In the second stanza, the speaker discusses the duty that she has to her house and her husband and children all hours of the day and night. She is “Bound with the bands of Duty” and they are “rivetted tight” there is no way that she can get out of what she is now a part of.
This “Duty” to which she is forcibly “bound” is the oldest on Earth. It is “older than Adam.” It sees the “Acceptance” of a woman’s lot in life. The bonds of a housewife bring her, and keep her, in the world of the home.
Stanza Three
Food and the serving of food — that is my daylong care;
What and when we shall eat, what and how we shall wear;
Soiling and cleaning of things — that is my task in the main —
Soil them and clean them and soil them — soil them and clean them again.
The third stanza of The Housewife is used to describe the duties that the speaker must attend within her home.

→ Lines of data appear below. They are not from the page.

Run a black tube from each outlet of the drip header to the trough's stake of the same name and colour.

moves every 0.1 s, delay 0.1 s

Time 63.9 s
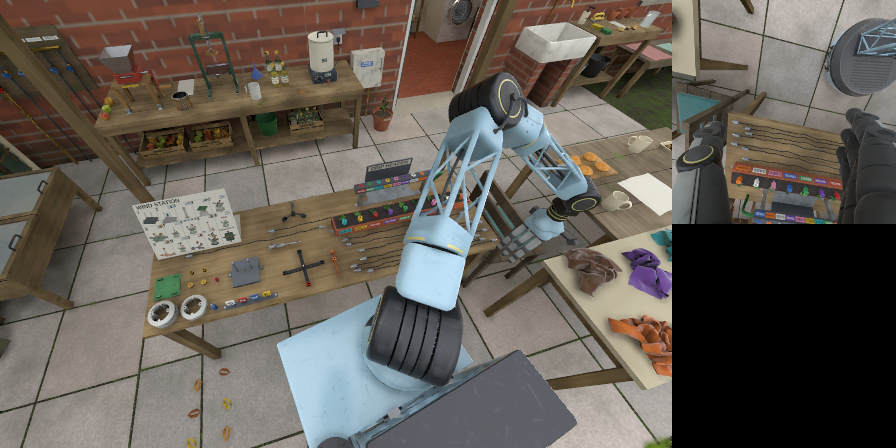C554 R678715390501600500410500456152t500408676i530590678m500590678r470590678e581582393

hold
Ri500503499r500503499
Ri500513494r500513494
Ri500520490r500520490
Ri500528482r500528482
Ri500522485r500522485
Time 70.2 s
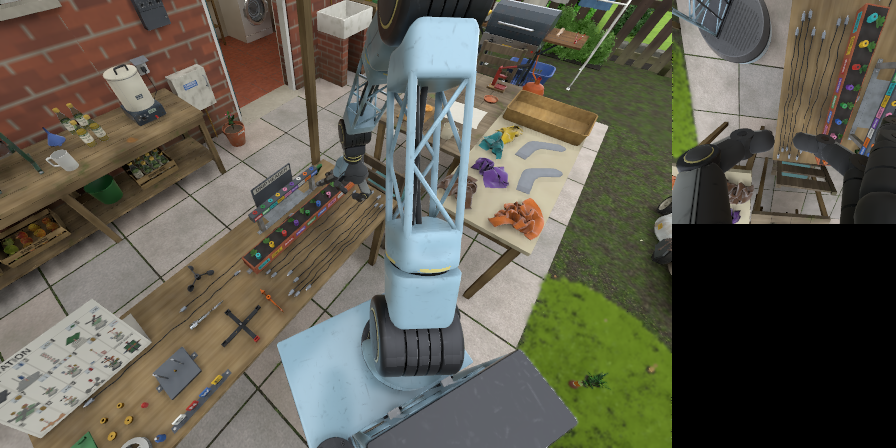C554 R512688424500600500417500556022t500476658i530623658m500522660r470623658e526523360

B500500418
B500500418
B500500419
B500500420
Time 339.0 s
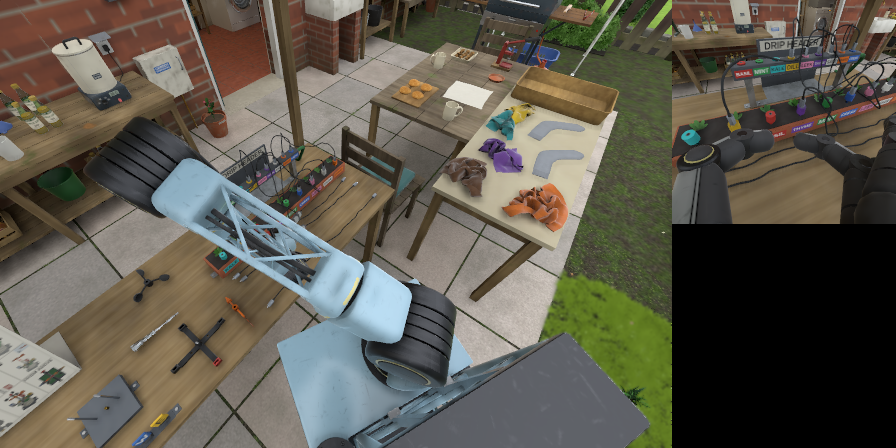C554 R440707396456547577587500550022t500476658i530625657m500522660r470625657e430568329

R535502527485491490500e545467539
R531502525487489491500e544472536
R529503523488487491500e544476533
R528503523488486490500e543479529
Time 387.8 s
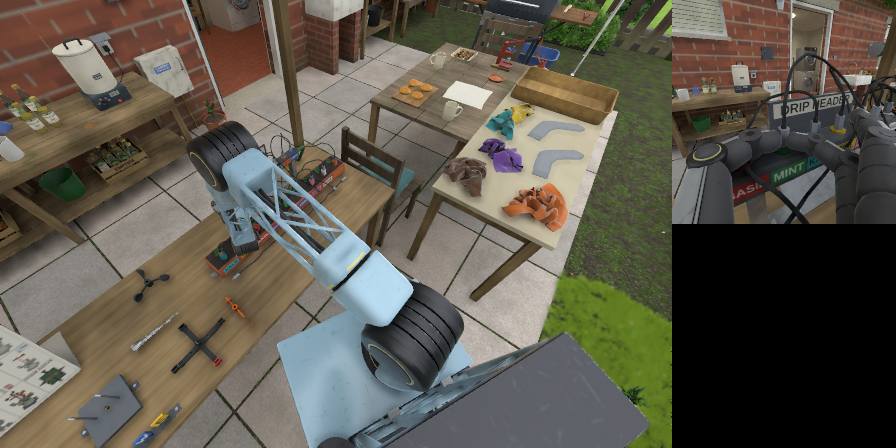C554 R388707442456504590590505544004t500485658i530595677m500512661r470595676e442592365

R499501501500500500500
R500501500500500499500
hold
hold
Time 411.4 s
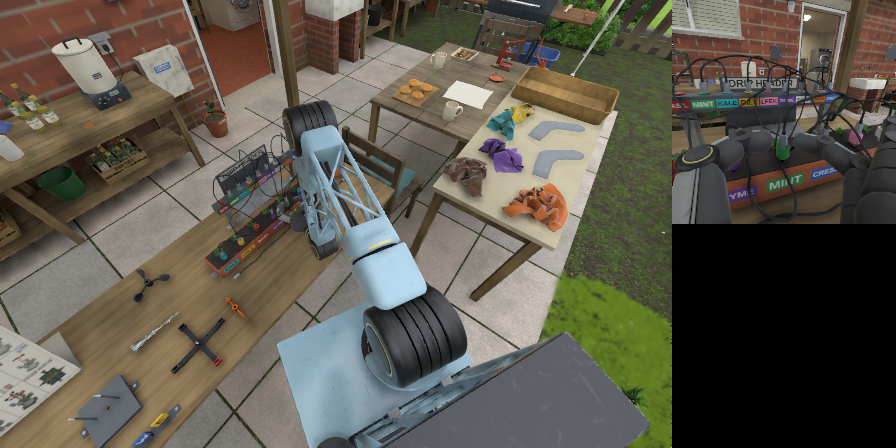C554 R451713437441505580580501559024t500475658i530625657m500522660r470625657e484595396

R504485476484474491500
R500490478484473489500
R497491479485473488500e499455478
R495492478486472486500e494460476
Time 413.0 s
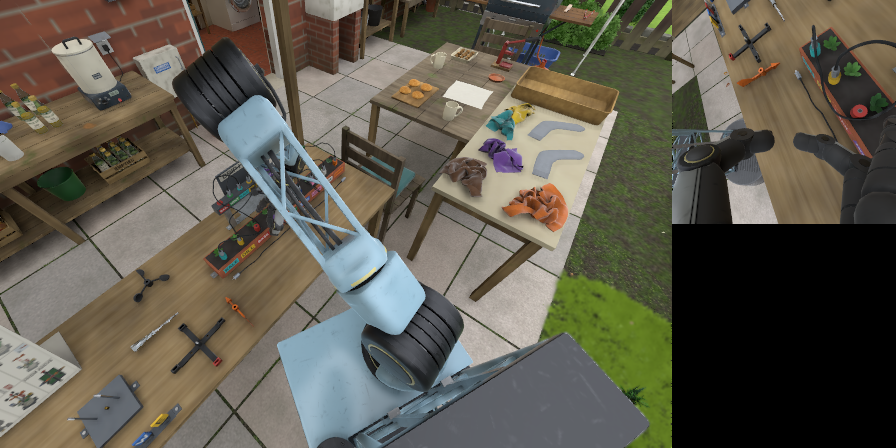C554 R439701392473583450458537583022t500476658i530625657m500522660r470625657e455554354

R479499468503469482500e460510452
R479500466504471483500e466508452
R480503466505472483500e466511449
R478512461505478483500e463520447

Her “daylong care” is the making of, and “serving of food.” She must busy herself worrying over “What and when we shall eat.” Additionally, she is allowed to worry about what the family is going to wear and the completion of laundry.
These are her main tasks, the “Soiling and cleaning of things.” She will see them soiled and sees them “clean…again.”
Stanza Four
To work at my trade by the dozen and never a trade to know;
To plan like a Chinese puzzle — fitting and changing so;
To think of a thousand details, each in a thousand ways;
For my own immediate people and a possible love and praise.

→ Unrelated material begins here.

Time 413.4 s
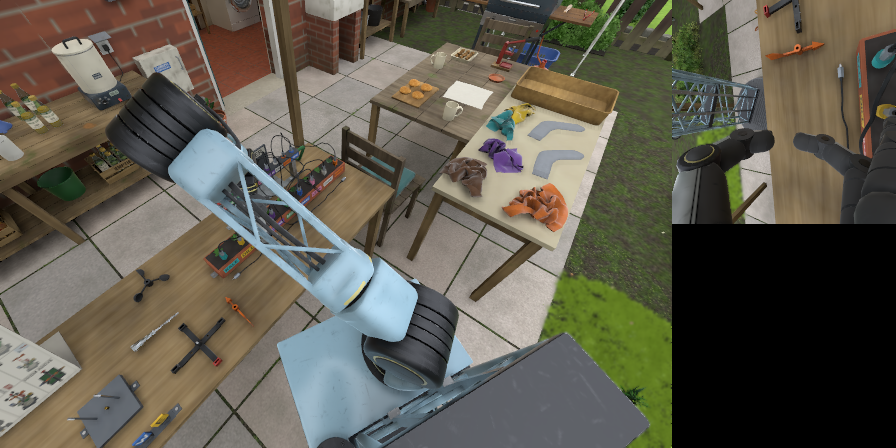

The work she does at home is like a “trade.” But, she states, she has never known a trade. She is made to figure out the complexities of the home that fit together like “a Chinese puzzle.” They are always changing and she has to keep up with “each in a thousand ways.”
She needs to make sure she is up to date with all the people around her and the “possible love and praise” that she is to receive and give.
Stanza Five
My mind is trodden in circles, tiresome, narrow and hard,
Useful, commonplace, private — simply a small back-yard;
And I the Mother of Nations! — Blind their struggle and vain! —
I cover the earth with my children — each with a housewife’s brain.

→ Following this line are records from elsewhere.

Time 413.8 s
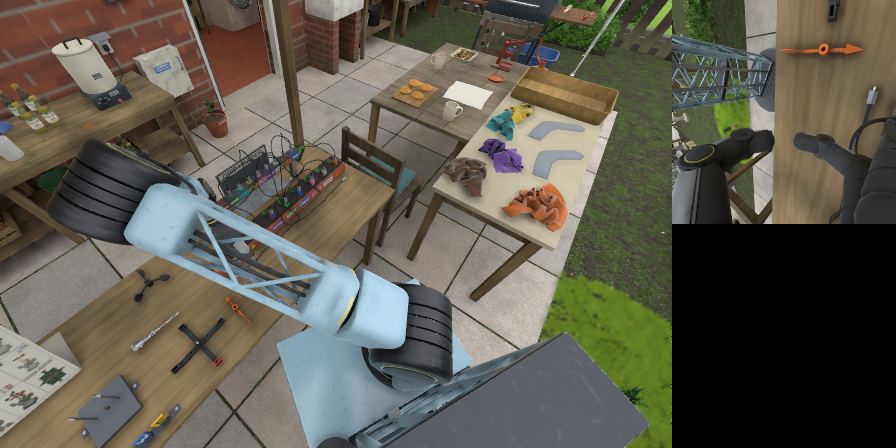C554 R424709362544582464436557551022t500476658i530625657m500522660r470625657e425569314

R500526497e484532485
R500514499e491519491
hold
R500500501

In the final stanza of The Housewife, the speaker describes the state of her own brain. She sees it as being “trodden” on and tired from it’s walking in “circles.” The places in which it is allowed to walk are “narrow and hard.” There is nothing special or interesting about the circle she walks in. All she sees is “commonplace,” her mind is a “small back-yard.”
In the last two lines, she attempts, facetiously, to celebrate her own position. She is the “Mother of Nations,” and here she is forced to the same tasks over and over again. It is her one goal in life to “cover the earth” with children and give each one, at least the girl children, “a housewife’s brain.”
About Charlotte Anna Perkins Gilman
Charlotte Anna Perkins Gilman was born in 1860 in Hartford, Connecticut. After a difficult childhood in which she and her mother were abandoned by Gilman’s father, she was moved around frequently. This kept her from receiving the best education. She married the artist Charles Stetson in 1884 and suffered frequently from depression over the next decade. She was subject to the “rest cure” detailed her most famous short story, “The Yellow Wallpaper” in which the narrator slowly goes mad while confined to her room.
Throughout her life, Gilman also published works of nonfiction and lectured on women’s rights. After the failure of her marriage to Stetson, in 1900 she married her cousin, George Gilman, they remained together until his death. Shortly afterward Gilman discovered that she had inoperable breast cancer and committed suicide in 1935.